Camera 15 is a linear camera containing, for example, a line of from about 2000 to about 10000 pixels with about 4000 pixels as a typical number. Camera 15 can image through a cylindrical or other suitable lens which can encompass a field of view of about 90 degrees, for example, or some other appropriate amount. Camera 15 is preferably mounted so that its field of view lies in a substantially vertical plane and stretches from the vehicle center line 2 at the road surface to an appropriate angle such as about 65 degrees from the vertical as illustrated by φ′ as approximately ninety degrees in total in FIGS. 1 and 2. Camera 15 can provide a field of view for a level road and adjacent area of about 20 or more feet. This view area can be adjusted by the camera mounting parameters as detailed in the analysis in the Appendix. An appropriate camera for the purposes herein is available from Fairchild Imaging, Milpitas Calif., as CCD 191 which is a 6000 element linear image sensor.

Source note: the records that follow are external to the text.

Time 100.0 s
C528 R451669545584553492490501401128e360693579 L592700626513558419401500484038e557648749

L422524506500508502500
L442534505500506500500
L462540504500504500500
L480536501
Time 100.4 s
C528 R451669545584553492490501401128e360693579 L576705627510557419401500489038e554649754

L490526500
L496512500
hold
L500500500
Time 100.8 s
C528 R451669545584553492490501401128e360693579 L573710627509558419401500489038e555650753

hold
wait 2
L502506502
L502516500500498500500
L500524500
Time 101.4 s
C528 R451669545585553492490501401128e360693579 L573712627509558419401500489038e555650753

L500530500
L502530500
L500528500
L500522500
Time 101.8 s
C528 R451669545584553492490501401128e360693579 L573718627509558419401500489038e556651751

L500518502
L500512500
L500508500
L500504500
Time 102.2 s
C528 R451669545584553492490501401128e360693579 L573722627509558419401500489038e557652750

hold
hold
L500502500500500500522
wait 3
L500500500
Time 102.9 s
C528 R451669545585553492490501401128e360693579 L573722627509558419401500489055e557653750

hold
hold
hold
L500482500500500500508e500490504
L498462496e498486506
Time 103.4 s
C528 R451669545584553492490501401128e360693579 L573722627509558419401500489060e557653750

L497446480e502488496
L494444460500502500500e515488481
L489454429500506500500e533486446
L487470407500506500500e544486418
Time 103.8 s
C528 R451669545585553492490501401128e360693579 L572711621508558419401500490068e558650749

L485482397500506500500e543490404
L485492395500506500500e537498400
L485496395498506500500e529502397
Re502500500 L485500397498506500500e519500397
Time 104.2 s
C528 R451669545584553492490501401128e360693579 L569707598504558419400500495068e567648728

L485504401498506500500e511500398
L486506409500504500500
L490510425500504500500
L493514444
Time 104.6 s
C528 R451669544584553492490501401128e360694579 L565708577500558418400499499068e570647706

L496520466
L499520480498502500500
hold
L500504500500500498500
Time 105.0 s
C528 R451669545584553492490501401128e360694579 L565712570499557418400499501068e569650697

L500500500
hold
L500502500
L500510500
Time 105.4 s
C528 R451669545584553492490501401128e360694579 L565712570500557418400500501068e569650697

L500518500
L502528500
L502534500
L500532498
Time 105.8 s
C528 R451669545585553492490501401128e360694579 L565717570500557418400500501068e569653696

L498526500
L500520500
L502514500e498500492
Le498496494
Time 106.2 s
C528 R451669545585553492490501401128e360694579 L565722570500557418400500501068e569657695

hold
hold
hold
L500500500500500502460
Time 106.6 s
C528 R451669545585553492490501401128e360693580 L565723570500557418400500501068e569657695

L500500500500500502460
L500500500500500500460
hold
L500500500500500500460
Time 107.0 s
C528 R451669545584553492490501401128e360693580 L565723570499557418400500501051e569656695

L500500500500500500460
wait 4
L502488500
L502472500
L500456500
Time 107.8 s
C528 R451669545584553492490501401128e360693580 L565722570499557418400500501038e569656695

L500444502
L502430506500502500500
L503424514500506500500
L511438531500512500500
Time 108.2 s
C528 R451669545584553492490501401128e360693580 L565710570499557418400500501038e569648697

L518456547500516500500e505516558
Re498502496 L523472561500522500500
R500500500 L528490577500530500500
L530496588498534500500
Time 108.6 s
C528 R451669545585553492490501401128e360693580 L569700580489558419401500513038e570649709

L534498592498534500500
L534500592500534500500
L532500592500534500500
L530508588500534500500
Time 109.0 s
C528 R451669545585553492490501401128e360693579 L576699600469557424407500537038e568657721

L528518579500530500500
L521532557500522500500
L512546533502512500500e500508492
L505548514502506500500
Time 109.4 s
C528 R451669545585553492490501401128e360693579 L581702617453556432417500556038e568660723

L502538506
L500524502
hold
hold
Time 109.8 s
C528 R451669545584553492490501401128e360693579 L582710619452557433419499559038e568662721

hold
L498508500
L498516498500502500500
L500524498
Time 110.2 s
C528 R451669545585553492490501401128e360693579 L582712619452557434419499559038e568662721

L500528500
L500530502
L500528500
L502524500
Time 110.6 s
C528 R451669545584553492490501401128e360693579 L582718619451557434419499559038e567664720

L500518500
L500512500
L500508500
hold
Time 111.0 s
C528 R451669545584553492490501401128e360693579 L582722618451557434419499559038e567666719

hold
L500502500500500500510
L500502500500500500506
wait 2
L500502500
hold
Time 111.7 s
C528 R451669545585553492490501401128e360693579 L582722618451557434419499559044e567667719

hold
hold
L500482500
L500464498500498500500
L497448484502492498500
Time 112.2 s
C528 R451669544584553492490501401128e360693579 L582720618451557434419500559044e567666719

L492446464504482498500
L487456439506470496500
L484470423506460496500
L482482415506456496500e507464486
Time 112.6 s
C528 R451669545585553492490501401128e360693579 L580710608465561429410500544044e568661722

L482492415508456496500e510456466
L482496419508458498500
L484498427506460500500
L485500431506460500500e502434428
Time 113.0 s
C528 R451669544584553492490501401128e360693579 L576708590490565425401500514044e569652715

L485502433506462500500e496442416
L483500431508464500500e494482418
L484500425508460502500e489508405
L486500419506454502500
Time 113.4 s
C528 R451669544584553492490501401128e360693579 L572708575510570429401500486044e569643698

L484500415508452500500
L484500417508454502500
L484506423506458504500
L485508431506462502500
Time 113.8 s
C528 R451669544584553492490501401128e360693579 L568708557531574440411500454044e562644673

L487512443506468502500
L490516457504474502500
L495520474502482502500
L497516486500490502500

The illuminator 14 is provided to illuminate the field of view of the secondary road imaging camera 16. It is illustrated displaced from camera 16 and this relative displacement is important to the functioning of this subsystem. The illuminator 14 should also reside in the same vertical plane as the camera 16. The function of illuminator 14 is to provide illumination in the form of spaced dots to the line of pixels which is viewed and imaged by camera 16. To conserve energy and provide appropriate illumination it should be bright and focused so that in provides a slit of light in the form of dots that illuminates the pixels in the field of view of camera 16. It is preferably accurately aligned with camera 16 and thus can best be done in a laboratory where the module 11 is assembled. A device having the desired properties can be constructed from individual lasers which are arranged in an arc and appropriately spaced. Each such laser can be individually aligned during manufacture of the array. The illuminator 14 can provide illumination in the visible part of the electromagnetic spectrum or, preferably, in the infrared portion of the spectrum and most preferably in the eye safe portion of the spectrum which would permit the use more powerful light sources if in the eye-safe portion of the spectrum (wavelength >1.4 microns). By using different portions of the spectrum, the illumination from the two illuminators will not interfere with each other and can be separated in the resulting images. It is important that the dots as seen by camera 16 and not be washed out by the illumination from illuminator 14. By using the eye safe portion of the electromagnetic spectrum, the brightness of the dots can be substantially increased by a factor of 10 or 100 and not pose a danger to humans that might be inadvertently illuminated during the mapping process. The illuminator 14 can produce from 100 to 5000 discernible dots separated by un-illuminated areas and distributed more or less evenly over the field of illumination. The field of illumination for illuminator 14 is illustrated as ⊖′ in FIGS. 1 and 2.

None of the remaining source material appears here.